Question

In: Accounting

What are the advantages of evaluating projects using the net present value and internal rate of...

What are the advantages of evaluating projects using the net present value and internal rate of return methods instead of the payback and accounting rate of return methods?

Solutions

Expert Solution

The payback period strategy has some key shortcoming that the NPV technique does not. One is that the payback period method doesn't consider expansion and the expense of capital. It basically compares $1 today with $1 sooner or later, when in certainty the obtaining influence of cash decreases after some time. Another is that the payback period method overlooks all money streams past the time skyline - and those money streams might be considerable. Enormous moneymakers, all things considered, some of the time require a significant stretch of time to go ahead.

The net present value strategy assesses a capital task as far as its budgetary return over a particular era, though the restitution technique is worried about the time that will pass before an undertaking reimburses the organization's underlying venture. In contrast to the NPV technique, the payback method neglects to represent the time value of cash or undertaking hazard, yet rather expect every single monetary part of a venture will advance as arranged. Furthermore, the payback methid neglects to consider income after the payback period. The NPV and payback assess a venture in money related as opposed to speculation terms, which blocks thought of undertaking advantages, for example, access to new markets or the procurement of existing offices. Therefore, it might be fitting to assess ventures utilizing in excess of one capital-speculation assessment instrument.

Accounting Rate of return utilizes working benefit as opposed to money streams. Some capital speculations have high upkeep and support costs, which cut down benefit levels.

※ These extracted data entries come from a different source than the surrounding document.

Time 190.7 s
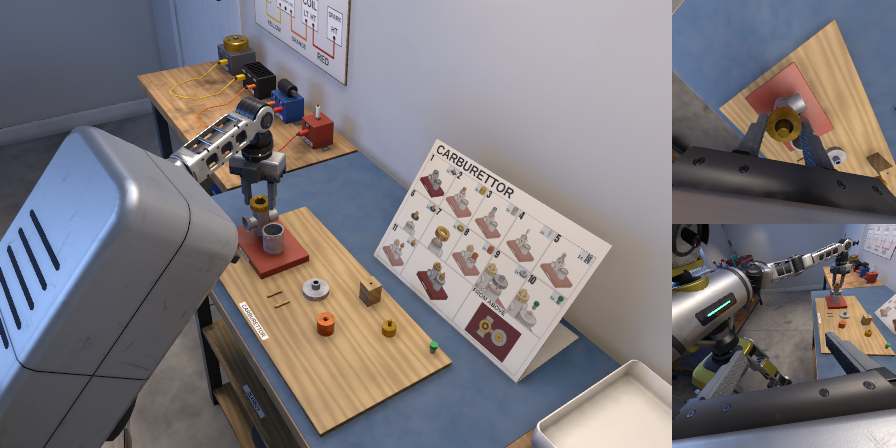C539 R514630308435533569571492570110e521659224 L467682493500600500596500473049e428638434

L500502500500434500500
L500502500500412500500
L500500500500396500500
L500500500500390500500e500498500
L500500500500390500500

2. In contrast to NPV and IRR, it doesn't represent the time value of cash. By overlooking the time value of cash, the capital speculation under thought will seem to have a larger amount of return than what will happen as a general rule.


Related Solutions

What are the advantages of using net present value and internal rate of return methods to...
What are the advantages of using net present value and internal rate of return methods to evaluate capita budgeting decisions instead of the payback period?
Explain the relative advantages and disadvantages of the payback, net present value, and internal rate of...
Explain the relative advantages and disadvantages of the payback, net present value, and internal rate of return methods for evaluating capital budgeting projects. Which is the “best” method in your estimation and why?
Discuss the advantages and disadvantages of Net Present Value, Internal Rate of Return, & the Payback...
Discuss the advantages and disadvantages of Net Present Value, Internal Rate of Return, & the Payback Method. Is one better than the others?
For the following projects, compute the net present value, internal rate of return, and the profitability...
For the following projects, compute the net present value, internal rate of return, and the profitability index. Assume the required rate of return is 17% compounded annually. Project Initial Investment Cashflow at time 1 Cashflow at time 2 A 116,000 69,000 89,000 B 1,530 4,100 100 C 260,000 134,000 160,000 D 910 350 3,400 Assume no capital constrain exists and that the projects are not mutually exclusive. What is the net present value of Project A? What is the internal...
What is the relationship among present value, net present value, and internal rate of return? Is...
What is the relationship among present value, net present value, and internal rate of return? Is there a consistent relationship at all possible values for these measures?
What is the Net Present Value? What is the Internal Rate of Return? What is the...
What is the Net Present Value? What is the Internal Rate of Return? What is the Payback Period?
What is the internal rate of return, net present value with a 10% interest rate, and...
What is the internal rate of return, net present value with a 10% interest rate, and net present value with a 20% interest rate of this project. The cash flows are as follows: Year 0 - Initial investment - 20,000 (make sure to make investments negative values in Excel cash flow) Year 1 - 8,000 Year 2 - 8,000 Year 3 - 9,000 Year 4- 12,000 No value after year 4.
Internal rate of return and net present value are related in that: Internal rate of return...
Internal rate of return and net present value are related in that: Internal rate of return formed the basis for the eventual development of the net present value theory. Internal rate of return finds a discount rate that produces a net present value of zero. Net present value formed the basis for the eventual development of the internal rate of return theory. Net present value can only be used to evaluate irregular cash flows, whereas internal rate of return can...
What are the differences in the calculations of net present value and internal rate of return
What are the differences in the calculations of net present value and internal rate of return
What are the payback and NPV (net present value) methods of evaluating capital projects? Which is...
What are the payback and NPV (net present value) methods of evaluating capital projects? Which is considered the best evaluation method, and why is one better than the other?